Rubrik Fokus dalam Harian Kompas membuat deskripsi secara detail mengenai fenomena kemiskinan
paling kontemporer di negeri ini . Ulasan Fokus ini antara lain menyebutkan bahwa pemerintah sudah
semestinya merasa malu! Sudah membangun selama 60 tahun, dibekali wilayah yang sangat luas dan
kaya sumber daya alam, iklim cuaca yang kondusif, tanah yang subur, dan selama puluhan tahun rajin
berutang miliaran dollar AS ke berbagai negara dan lembaga internasional, kok bisa sampai rakyatnya
mengalami busung lapar atau mati kelaparan. Dibandingkan dengan negara-negara tetangga di Asia
seperti Malaysia, Thailand, Filipina, dan China, jumlah anak kurang gizi, angka kematian bayi, angka
kematian ibu, anak putus sekolah, tingkat kemiskinan, tingkat pengangguran, tingkat pendapatan,dan
berbagai indikator kesejahteraan lainnya, lebih buruk. Bahkan dibandingkan Vietnam pun Indonesia
kalah. Merebaknya kasus busung lapar dan sejumlah penyakit lain yang diakibatkan oleh kemiskinan,
juga menunjukkan kegagalan pemerintah memenuhi kebutuhan pangan, sandang, dan kesehatan
sebagai hak paling dasar minimum rakyat. Meskipun tidak semua kasus malnutrisi adalah akibat faktor
ekonomi, kasus busung lapar yang mengancam sekitar 1,67 juta atau delapan persen dari total anak
balita di Indonesia diakui terkait erat dengan rendahnya daya beli dan akses masyarakat miskin ke
pangan. Masih tingginya tingkat kelaparan di masyarakat menunjukkan ada yang tidak beres dengan
kebijakan pembangunan. Secara normatif orientasi kebijakan pembangunan memang telah berubah.

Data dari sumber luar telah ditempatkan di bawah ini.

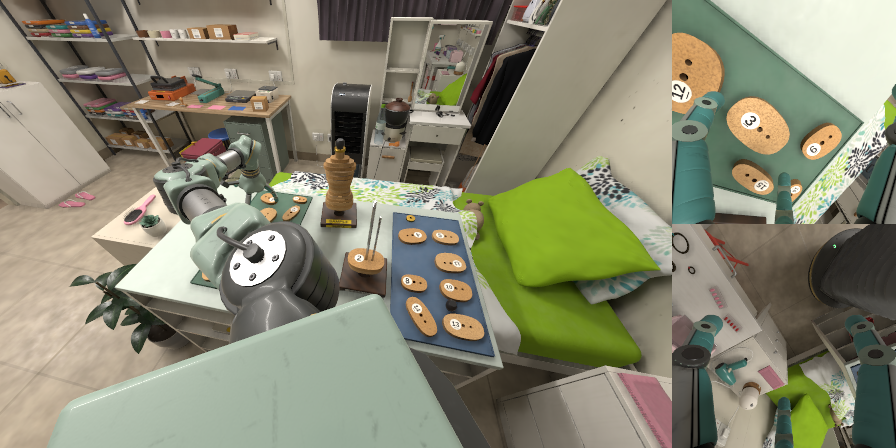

Pemenuhan hak dasar rakyat merupakan salah satu komitmen yang tertuang dalam Strategi
Pembangunan Nasional 2004-2005. Namun pada kenyataanya, implementasi kebijakan itu hingga
sekarang sepertinya belum berubah dimana pembangunan masih menekankan pada pertumbuhan
ekonomi, dengan mengabaikan pemerataan dan keadilan.